Belakangan ini, vasektomi kembali menjadi topik hangat di tengah masyarakat setelah Dedy Mulyadi, Gubernur Jawa Barat, mengusulkan agar para suami diwajibkan menjalani prosedur ini. Pernyataannya memantik kontroversi, banyak yang mendukung karena melihat dari sisi keadilan reproduksi, namun tidak sedikit pula yang menolaknya karena alasan agama, budaya, dan hak atas tubuh. Saat ini masih banyak masyarakat yang belum memahami apa sebenarnya vasektomi itu, bagaimana prosedurnya dilakukan, dan apa dampaknya terhadap kesehatan pria.
Apa Itu Vasektomi?
Vasektomi adalah metode kontrasepsi permanen untuk pria yang dilakukan dengan cara memotong atau menutup saluran vas deferens, yaitu saluran yang membawa sperma dari testis ke uretra. Dengan ditutupnya saluran ini, sperma tidak akan lagi keluar saat ejakulasi, sehingga tidak bisa membuahi sel telur.
Prosedur ini:
- Dilakukan dengan operasi kecil, bisa dengan sayatan (konvensional) atau tanpa pisau (no-scalpel).
- Memakan waktu sekitar 15–30 menit.
- Dilakukan dengan anestesi lokal, sehingga pasien tetap sadar.
- Masa pemulihan umumnya cepat, sekitar 2–3 hari untuk aktivitas ringan.
Fakta Penting Mengenai Vasektomi
- Tidak memengaruhi hormon dan gairah seks: Banyak pria khawatir vasektomi akan membuat mereka impoten. Padahal, hormon testosteron tetap diproduksi dan fungsi seksual tidak terganggu.

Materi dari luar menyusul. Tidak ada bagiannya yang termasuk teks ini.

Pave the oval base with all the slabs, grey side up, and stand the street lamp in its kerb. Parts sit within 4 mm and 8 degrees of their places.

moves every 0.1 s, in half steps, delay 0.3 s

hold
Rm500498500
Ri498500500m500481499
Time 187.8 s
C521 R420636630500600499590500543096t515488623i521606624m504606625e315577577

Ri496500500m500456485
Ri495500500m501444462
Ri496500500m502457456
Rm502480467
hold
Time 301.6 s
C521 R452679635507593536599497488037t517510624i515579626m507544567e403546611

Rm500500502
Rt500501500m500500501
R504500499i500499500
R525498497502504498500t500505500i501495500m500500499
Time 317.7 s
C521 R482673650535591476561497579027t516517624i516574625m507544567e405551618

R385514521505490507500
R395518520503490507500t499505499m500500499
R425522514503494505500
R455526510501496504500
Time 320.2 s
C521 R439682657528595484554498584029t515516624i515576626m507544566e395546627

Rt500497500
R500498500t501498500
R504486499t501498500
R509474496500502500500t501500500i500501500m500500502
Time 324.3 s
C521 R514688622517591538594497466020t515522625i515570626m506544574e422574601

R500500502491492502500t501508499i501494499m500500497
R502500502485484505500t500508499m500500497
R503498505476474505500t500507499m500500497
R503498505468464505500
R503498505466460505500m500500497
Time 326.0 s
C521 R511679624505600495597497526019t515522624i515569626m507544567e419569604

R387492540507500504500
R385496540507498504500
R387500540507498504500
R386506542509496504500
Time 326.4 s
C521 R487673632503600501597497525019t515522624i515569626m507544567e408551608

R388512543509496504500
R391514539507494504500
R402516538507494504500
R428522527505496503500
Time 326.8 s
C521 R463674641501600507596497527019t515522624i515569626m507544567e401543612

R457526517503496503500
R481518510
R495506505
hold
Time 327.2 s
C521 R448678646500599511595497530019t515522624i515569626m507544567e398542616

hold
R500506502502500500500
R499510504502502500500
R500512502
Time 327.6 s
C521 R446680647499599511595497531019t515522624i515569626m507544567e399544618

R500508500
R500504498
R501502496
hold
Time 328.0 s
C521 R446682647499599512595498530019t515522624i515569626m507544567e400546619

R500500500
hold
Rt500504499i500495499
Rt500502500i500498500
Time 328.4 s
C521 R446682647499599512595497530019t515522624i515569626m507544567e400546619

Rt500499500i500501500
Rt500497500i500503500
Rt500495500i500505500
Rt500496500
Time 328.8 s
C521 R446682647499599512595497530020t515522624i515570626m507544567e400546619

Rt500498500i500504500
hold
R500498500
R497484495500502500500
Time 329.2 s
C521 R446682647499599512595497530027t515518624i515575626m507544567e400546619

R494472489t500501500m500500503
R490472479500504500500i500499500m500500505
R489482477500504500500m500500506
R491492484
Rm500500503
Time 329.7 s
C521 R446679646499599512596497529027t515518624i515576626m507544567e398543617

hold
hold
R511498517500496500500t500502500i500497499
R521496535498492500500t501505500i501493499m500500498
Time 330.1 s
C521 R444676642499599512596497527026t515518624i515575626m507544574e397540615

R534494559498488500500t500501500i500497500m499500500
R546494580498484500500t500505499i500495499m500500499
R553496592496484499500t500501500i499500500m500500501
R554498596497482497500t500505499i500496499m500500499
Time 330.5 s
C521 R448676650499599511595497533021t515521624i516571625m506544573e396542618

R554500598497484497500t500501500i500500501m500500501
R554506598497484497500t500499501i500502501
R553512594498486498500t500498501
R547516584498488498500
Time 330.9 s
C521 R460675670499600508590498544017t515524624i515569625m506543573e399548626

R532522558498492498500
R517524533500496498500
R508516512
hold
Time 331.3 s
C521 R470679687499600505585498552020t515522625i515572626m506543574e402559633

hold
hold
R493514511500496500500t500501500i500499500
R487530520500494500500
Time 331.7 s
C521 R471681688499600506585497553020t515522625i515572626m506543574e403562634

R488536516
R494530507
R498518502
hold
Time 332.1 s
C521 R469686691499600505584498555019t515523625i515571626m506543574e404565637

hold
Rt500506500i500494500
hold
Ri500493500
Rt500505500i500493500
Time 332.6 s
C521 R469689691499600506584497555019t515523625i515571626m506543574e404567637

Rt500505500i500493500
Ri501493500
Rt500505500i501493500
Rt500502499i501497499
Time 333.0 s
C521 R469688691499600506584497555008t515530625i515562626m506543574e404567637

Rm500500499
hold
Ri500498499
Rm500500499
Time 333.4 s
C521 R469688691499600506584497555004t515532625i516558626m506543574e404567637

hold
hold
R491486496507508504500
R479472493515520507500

- Tidak langsung efektif: Butuh waktu hingga sperma benar-benar tidak terdeteksi dalam air mani. Biasanya perlu ejakulasi sebanyak 20 kali atau sekitar 3 bulan.
- Bersifat permanen: Meskipun bisa dicoba untuk dibalik (reversal), namun keberhasilannya tidak selalu terjamin. Karena itu, vasektomi diperuntukkan bagi pria yang sudah yakin tidak ingin menambah keturunan.
- Risiko komplikasi sangat rendah, seperti pembengkakan ringan atau nyeri, yang bisa ditangani dengan obat pereda nyeri.
Mengapa Vasektomi Jadi Isu Sosial?
Selama ini, beban kontrasepsi sering dibebankan kepada perempuan. Alat kontrasepsi seperti pil, suntik, IUD, dan implan umumnya digunakan oleh wanita, padahal pria juga bisa ikut berperan aktif.
Usulan Dedy Mulyadi mendorong agar laki-laki ikut bertanggung jawab terhadap pengendalian kelahiran memicu diskusi yang lebih luas tentang keadilan reproduksi dan kesetaraan peran gender dalam keluarga.
Namun demikian, mewajibkan vasektomi tanpa dasar sukarela jelas menimbulkan pertanyaan serius terkait hak atas tubuh dan kebebasan individu. Di banyak negara, termasuk Indonesia, prosedur steriliasi seperti vasektomi hanya dilakukan dengan persetujuan sadar dan sukarela dari pasien.
Perlu Edukasi
Usulan ini seharusnya menjadi momentum untuk meningkatkan literasi kesehatan reproduksi, khususnya tentang peran pria dalam keluarga berencana. Dengan edukasi yang tepat, masyarakat bisa memahami manfaat dan risiko vasektomi, serta membuat keputusan yang sadar dan bijak.
Kesimpulan
Vasektomi bukan sekadar prosedur media, ia juga mencerminkan pandangan sosial tentang peran pria dalam keluarga dan masyarakat. Usulan Dedy Mulyadi memang kontroversial, tetapi patut diapresiasi karena mendorong diskusi penting tentang kesetaraan, kesehatan, dan tanggung jawab bersama dalam keluarga berencana. Namun, solusinya bukan pemaksaan, melainkan edukasi dan partisipasi sukarela.